Note that the distance between the green and yellow bars tends, on average, to match the disparity between the green and yellow lines. This means that the difference between our users' ratings of the lights in the environment and the website remains constant, on average, across both categories of utility and engagement. This suggests one of several possible explanations. First, it is possible that when encountering the lights, we fail to help users make a connection between the real-time feedback and the visualizations that are generated from it.
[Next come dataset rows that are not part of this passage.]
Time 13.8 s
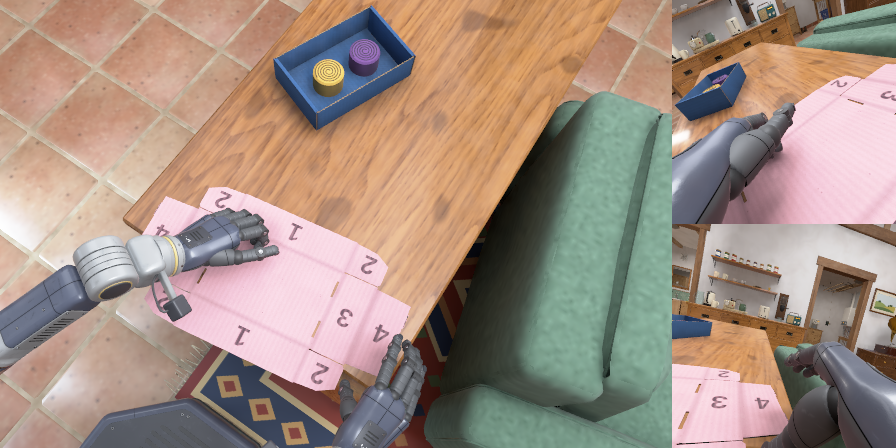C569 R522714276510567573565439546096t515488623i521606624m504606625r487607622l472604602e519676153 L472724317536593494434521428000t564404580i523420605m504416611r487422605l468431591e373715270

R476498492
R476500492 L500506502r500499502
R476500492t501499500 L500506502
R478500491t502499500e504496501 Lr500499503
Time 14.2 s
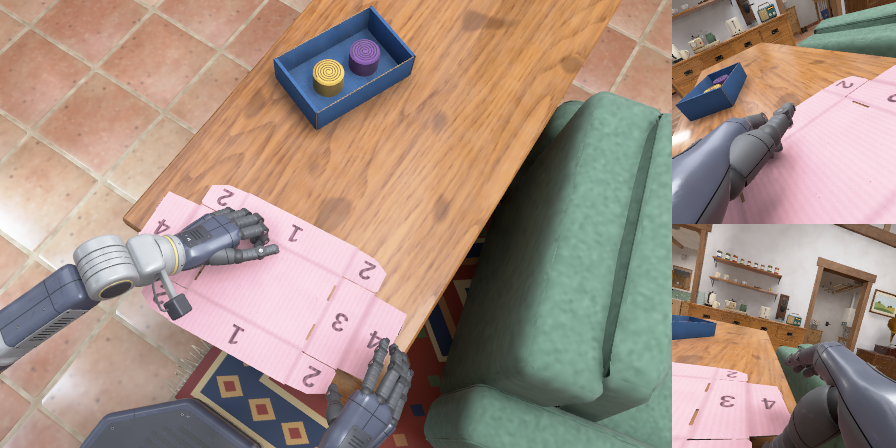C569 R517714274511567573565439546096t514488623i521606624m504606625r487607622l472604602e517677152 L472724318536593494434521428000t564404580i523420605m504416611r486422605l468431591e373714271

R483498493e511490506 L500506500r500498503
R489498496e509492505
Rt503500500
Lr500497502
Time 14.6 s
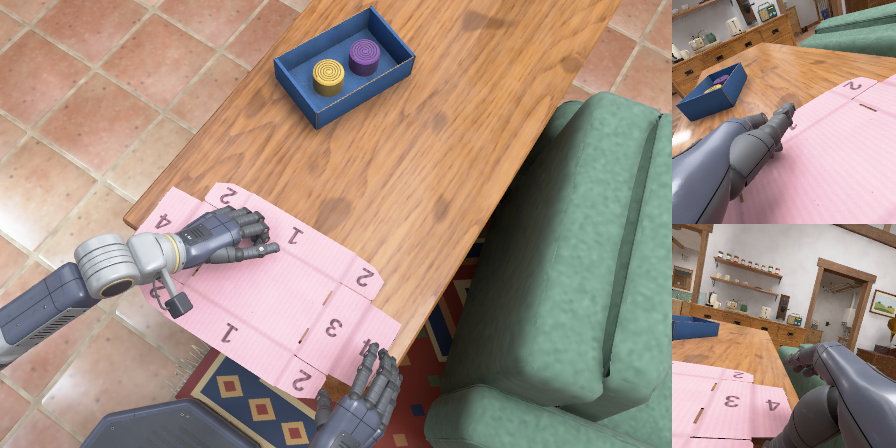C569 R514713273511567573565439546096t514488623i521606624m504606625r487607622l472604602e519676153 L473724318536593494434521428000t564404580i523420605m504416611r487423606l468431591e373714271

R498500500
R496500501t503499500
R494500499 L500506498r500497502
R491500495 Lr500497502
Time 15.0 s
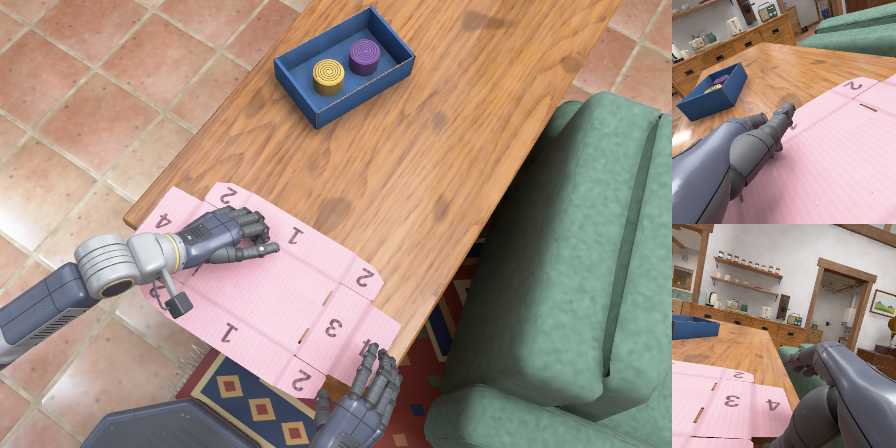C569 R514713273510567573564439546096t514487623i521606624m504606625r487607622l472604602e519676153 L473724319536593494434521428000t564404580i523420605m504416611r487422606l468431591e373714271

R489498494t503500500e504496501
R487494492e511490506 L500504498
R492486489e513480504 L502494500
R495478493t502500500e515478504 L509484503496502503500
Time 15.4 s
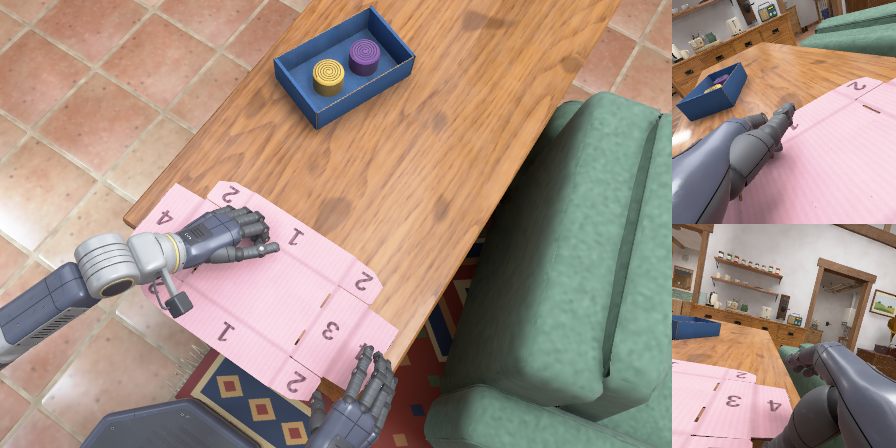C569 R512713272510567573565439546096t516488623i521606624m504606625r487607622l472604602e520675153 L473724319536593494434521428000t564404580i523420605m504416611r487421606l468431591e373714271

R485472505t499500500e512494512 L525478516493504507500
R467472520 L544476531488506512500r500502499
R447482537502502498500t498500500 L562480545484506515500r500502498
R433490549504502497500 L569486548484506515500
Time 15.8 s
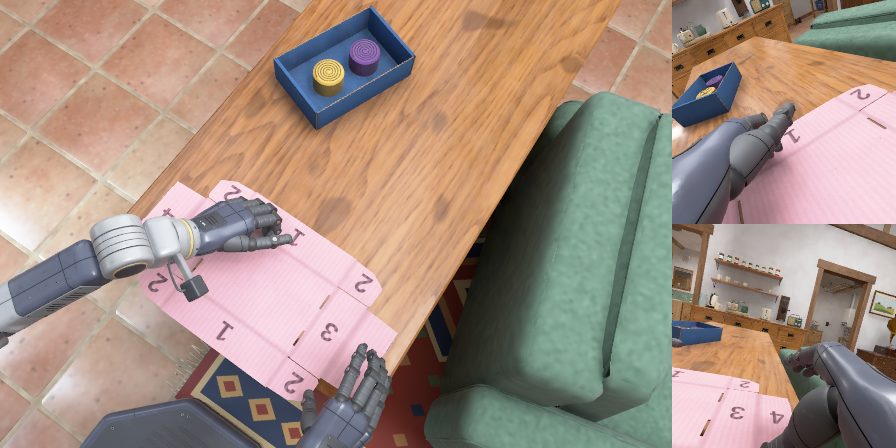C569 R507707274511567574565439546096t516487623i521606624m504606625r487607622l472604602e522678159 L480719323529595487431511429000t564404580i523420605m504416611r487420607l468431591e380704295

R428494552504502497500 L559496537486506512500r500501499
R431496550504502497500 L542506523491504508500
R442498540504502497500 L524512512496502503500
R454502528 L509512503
Second, it's possible that real-time feedback is simply less useful than the conversational record, and that we should try omitting real-time feedback to see if it makes an appreciable difference in the usability of the website plots. Third, there may exist an ordering effect in the experiment, where users' impression of the plots on the website is colored by the "Aha!" moment they have when they recognize the connection to the conversation lights. Fourth, there may be a "Halo Effect" in the survey, where participant response to an engagement question is colored by their response to the corresponding utility question.